The Hierarchy of Earning Profit
The joke has been around for years:
Step 1: Big idea
Step 2: ?
Step 3: Profit!
Business is so much fun when you dream this way. But the reality, as Elon Musk eloquently put it, is that running a company “is like eating glass and staring into the abyss of death.”
How businesses go from sales to profit is taught through the income statement – start with revenue, subtract all costs and taxes, and finish with a bottom line of profit.
This is great for accounting, but it just shows whether a company went from Step 1 to Step 3, not what it took to get there – the glass-eating of Step 2.
No matter the business, there is a hierarchy of steps necessary to earning a profit. It’s like a qualitative income statement.

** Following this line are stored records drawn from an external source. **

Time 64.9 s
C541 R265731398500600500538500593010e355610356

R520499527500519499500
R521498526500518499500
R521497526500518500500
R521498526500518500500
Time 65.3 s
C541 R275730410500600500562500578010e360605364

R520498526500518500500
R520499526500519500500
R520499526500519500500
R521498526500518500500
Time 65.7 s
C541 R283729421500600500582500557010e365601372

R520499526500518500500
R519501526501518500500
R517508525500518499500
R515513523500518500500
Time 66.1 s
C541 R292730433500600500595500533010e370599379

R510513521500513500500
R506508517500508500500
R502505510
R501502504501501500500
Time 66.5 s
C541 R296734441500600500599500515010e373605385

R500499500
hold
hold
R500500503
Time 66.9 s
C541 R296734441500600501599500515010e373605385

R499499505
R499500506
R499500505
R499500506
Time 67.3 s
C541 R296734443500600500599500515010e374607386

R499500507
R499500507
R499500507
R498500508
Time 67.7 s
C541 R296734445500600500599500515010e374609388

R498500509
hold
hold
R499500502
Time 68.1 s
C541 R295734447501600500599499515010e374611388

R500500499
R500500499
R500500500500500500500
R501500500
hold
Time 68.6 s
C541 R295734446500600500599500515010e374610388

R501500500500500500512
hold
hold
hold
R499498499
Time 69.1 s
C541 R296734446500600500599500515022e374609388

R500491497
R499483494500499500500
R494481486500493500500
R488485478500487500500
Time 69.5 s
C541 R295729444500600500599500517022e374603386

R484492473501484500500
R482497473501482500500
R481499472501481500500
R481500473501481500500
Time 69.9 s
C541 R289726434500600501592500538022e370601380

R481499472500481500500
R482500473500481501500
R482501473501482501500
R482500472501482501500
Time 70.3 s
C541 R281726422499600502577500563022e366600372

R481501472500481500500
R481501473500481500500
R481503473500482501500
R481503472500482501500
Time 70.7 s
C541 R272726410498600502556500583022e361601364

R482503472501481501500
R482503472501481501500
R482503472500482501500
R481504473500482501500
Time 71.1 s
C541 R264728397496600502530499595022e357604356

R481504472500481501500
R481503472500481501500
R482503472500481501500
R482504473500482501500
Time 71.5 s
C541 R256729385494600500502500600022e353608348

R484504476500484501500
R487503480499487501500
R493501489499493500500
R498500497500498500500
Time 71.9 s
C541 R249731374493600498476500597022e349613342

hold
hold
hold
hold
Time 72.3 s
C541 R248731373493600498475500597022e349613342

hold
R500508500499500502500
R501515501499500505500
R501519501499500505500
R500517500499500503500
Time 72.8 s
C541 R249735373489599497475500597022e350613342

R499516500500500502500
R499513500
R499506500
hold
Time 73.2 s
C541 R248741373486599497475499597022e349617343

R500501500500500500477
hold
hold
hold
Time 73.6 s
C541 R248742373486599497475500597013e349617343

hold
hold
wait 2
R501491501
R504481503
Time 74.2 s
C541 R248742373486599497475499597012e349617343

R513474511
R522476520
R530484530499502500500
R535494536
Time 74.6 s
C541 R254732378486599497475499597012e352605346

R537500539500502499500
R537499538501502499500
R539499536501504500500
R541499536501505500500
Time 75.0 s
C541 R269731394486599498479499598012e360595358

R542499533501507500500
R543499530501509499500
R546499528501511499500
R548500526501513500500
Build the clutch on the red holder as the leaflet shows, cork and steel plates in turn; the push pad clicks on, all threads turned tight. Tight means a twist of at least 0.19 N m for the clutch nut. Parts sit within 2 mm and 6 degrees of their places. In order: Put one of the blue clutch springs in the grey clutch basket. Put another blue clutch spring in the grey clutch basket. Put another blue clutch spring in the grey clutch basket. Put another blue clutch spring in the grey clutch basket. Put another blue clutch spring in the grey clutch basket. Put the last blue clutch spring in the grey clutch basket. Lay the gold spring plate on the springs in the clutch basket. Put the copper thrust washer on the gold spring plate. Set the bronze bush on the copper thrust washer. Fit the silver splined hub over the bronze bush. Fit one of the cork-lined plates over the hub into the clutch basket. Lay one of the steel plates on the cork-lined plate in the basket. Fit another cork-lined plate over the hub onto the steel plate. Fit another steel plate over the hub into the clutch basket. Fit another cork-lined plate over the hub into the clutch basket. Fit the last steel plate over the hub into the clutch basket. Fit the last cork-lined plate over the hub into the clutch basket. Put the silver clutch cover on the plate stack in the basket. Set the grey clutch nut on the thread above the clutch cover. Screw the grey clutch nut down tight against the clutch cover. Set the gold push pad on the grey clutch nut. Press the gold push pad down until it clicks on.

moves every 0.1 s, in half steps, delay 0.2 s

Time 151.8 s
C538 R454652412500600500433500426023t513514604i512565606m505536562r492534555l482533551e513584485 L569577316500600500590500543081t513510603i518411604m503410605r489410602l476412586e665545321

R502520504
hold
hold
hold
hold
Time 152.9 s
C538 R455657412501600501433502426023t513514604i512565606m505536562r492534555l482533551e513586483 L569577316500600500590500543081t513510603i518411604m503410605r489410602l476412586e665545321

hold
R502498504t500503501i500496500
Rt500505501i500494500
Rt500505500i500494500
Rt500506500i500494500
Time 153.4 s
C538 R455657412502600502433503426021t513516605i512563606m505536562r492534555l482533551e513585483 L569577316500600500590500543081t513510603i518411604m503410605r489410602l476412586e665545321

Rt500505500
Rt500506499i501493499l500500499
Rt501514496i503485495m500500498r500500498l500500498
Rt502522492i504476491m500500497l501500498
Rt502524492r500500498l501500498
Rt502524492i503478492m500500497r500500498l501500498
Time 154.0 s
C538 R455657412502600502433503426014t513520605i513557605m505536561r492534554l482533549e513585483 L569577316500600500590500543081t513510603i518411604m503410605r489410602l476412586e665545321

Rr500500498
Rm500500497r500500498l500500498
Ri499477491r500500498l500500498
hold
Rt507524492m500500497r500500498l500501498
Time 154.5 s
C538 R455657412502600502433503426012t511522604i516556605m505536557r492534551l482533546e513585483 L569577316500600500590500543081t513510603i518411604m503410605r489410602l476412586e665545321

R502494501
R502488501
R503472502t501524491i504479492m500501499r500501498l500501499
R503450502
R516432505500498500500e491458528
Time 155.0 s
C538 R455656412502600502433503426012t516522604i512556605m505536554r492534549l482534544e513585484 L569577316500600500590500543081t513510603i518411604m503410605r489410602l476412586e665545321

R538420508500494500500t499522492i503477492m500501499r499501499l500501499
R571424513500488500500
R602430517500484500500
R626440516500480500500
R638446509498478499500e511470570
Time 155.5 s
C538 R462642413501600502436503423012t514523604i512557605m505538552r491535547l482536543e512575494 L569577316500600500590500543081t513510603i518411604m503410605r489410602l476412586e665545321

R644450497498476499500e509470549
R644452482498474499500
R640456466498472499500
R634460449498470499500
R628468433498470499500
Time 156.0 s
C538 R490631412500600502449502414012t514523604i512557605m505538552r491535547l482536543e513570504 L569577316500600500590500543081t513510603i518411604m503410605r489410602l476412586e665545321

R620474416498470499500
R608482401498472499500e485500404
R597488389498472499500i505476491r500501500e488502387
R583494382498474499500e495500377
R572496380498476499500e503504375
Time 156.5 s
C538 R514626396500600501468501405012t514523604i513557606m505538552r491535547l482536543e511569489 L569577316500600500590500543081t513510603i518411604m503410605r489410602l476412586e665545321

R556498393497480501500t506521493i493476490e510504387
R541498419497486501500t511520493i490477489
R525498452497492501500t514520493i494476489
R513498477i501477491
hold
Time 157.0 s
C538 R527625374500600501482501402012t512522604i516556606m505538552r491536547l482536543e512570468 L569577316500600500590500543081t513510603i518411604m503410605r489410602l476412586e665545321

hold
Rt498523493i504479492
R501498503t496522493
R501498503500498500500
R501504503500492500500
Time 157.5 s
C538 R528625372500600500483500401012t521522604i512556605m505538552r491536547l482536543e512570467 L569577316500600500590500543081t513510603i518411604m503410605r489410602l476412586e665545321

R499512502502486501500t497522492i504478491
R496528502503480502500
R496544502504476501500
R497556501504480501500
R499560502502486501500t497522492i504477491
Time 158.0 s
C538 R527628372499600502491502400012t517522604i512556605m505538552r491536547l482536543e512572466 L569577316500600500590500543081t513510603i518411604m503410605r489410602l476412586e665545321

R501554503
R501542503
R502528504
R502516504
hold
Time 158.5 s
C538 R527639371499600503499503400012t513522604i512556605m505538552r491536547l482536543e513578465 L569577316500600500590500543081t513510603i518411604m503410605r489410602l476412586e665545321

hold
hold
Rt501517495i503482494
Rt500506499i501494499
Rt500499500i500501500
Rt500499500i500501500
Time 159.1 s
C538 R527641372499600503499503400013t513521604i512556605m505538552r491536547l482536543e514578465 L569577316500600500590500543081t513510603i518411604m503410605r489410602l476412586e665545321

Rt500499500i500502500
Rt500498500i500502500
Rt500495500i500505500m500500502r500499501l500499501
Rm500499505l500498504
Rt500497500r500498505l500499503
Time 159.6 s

Here’s how I think of it. All of these steps have to be completed before sustainable profit becomes reality:
These steps have to be checked off sequentially – each box doesn’t matter until the one above it is completed. If your product isn’t priced competitively, it doesn’t matter how cool your office is or how much free food you offer employees. A cheap product with no competition that checks all the regulatory boxes doesn’t matter if it’s not solving a legitimate problem that customers can’t solve themselves. And no business plan is worth the paper it’s written on without a willingness to constantly adapt.
People – especially really smart people – have a tendency to attempt solving big problems (like earning a profit) without first solving more basic ones (like how you’ll get there). This is why the “Step 1, Step 3” joke resonates. And it’s why understanding the hierarchy of earning profit is so important.